Так родилась она, наша танковая гвардия, и я горд, что хоть в какой-то степени причастен к ее появлению. От окраины Москвы пройдет потом 1-я гвардейская танковая бригада долгий путь через всю войну: завершающий выстрел ее тридцатьчетверки прозвучит возле Силезского вокзала в Берлине. А Михаил Ефимович Катуков закончит войну командующим 1-й гвардейской танковой армией. Станет он маршалом бронетанковых войск, две Звезды Героя украсят его грудь. На одной из редких наших встреч в мирное время я спрошу Михаила Ефимовича, что вспоминает он чаще всего из той неимоверно длинной войны. И он ответит без колебаний: «Бои под Орлом и на Волоколамском шоссе. Это было самое трудное, самое напряженное и, не удивляйтесь, счастливое время. Я ощутил свою силу, обрел уверенность, что могу бить любого врага. И эта уверенность никогда потом не покидала меня». Нечто подобное чувствовали, вероятно, и многие другие наши воины — участники великого сражения за Москву.
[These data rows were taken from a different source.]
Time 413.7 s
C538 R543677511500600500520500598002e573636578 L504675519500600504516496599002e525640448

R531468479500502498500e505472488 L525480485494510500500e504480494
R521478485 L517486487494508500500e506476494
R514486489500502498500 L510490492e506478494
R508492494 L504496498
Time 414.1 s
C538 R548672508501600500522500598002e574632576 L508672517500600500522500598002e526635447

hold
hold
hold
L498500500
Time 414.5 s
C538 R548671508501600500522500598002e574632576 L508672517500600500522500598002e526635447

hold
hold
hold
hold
Глубокая ночь. В кабинете Сталина кроме него трое. У Берии красные, воспаленные глаза на бледном одутловатом лице. Настороженный, напряженный начальник Особого отдела РККА Абакумов. И ваш покорный слуга. Я редко встречался тогда с особистом, мало знал его, а он меня — еще меньше. Осторожен он был, любил перестраховаться. Власик однажды намекнул: интересуется, мол, вами Абакумов. «Спрашивал?» — «Да». — «А вы что? Посоветовали не совать нос?» — «Вроде бы начальство…», — уклончиво ответил Власик. А я предупредил: «Сообщите товарищу Сталину, иначе могут быть неприятности, и для вас в том числе». Сообразительный Власик, вероятно, таким образом и поступил. Не ведаю, как было, но при следующей встрече Абакумов почтительно вытянулся передо мной. Это уж слишком привлекало внимание к моей персоне. Пришлось еще раз предупредить через Берию.